Summers passed and I gained some perks when Henri Guenette became a bouncer at Bogie’s. I got to know the staff, and I could skip between both halves of the bar without getting bounced. But I also saw some guys take sucker shots at Henri, I also saw Henri take down a guy who was going after another bouncer from behind with an ashtray. I wondered why Henri did it. Perks were fine. But I didn’t want to see him laid out on the floor, bleeding, either.

In time, my high school friends were elsewhere. Maybe they found other distractions. Maybe they were more in tune with budgeting for the upcoming year. Maybe the polished brass and aged oak had tarnished and cracked in their eyes. Maybe it was as simple as they had girlfriends and weren’t up to catting around any longer. Aubrey Bergin filled the gap they left. Aubrey and I became wingmen. One needed a wingman in a rough joint.

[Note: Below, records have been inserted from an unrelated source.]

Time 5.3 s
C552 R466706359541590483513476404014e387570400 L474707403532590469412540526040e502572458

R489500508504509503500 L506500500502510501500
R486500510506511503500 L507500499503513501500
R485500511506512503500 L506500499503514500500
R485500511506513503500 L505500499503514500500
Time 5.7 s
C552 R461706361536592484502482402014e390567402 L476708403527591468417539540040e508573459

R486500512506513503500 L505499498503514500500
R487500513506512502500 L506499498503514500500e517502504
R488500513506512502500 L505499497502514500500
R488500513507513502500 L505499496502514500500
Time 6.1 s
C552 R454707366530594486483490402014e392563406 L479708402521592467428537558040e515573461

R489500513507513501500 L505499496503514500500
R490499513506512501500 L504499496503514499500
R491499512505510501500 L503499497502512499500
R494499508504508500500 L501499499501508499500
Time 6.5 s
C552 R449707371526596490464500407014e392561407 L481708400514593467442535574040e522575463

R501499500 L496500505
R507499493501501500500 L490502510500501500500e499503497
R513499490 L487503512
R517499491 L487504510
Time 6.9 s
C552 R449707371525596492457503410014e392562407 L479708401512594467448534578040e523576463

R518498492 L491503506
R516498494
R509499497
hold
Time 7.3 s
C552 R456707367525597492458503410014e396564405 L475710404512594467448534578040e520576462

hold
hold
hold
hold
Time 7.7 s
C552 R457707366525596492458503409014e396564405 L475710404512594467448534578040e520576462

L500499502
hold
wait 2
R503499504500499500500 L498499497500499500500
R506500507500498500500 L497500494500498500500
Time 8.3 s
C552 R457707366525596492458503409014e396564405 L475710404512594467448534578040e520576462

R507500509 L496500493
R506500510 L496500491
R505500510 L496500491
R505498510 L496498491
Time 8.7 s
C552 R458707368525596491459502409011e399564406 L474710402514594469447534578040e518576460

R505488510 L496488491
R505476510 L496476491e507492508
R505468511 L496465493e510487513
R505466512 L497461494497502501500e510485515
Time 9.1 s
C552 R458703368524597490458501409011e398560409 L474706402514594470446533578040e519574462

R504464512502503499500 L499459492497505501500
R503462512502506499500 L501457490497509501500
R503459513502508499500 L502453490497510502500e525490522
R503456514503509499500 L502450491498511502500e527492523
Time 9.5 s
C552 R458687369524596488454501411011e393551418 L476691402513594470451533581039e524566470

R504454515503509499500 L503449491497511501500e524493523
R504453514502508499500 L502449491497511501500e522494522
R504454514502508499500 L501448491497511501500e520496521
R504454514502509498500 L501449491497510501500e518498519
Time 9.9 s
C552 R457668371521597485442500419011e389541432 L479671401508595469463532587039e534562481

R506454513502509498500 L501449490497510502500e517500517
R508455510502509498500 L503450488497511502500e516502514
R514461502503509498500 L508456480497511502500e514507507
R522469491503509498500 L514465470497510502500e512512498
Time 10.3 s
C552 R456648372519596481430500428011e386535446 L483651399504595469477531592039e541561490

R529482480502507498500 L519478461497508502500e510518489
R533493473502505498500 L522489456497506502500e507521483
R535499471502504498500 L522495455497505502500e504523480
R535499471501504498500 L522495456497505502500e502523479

One Christmas holiday, Aubrey and I were coming up on the Empire. I’d dutifully gone to Saturday Mass with my mother, and promptly proceeded to stain my cleansed soul at the Downtown, a strip club round the corner from the Empire, waiting for Aubrey. Well met, we headed out before the Empire was filled and we were shut out. It was a windswept night, a little cold. As we came on to the doors, an old man (late 30s, early 40s, but he seemed ancient to me then) and his friend exited. He hailed Aubrey. Aubrey waved hello to the man, but we were chilled and were set on the heat. The man gripped Aubrey and spun him around. Aubrey laughed it off, but was still held firm.

I turned around and asked, “Is there a problem here?”

The man’s attention snapped to me, but he still held Aubrey firm.

“No problem,” he said.

“Great,” I said. “Let him go.” Those were the only words I said. I just stared at him. At first I was just waiting, then I must have looked angry, because the man pulled Aubrey closer and held him like a shield. He looked nervous. So did Aubrey. But Aubrey wasn’t my concern just then. I’d locked eyes with the man, expecting trouble from him and his friend. I needn’t have worried. He kept insisting that I shake his hand.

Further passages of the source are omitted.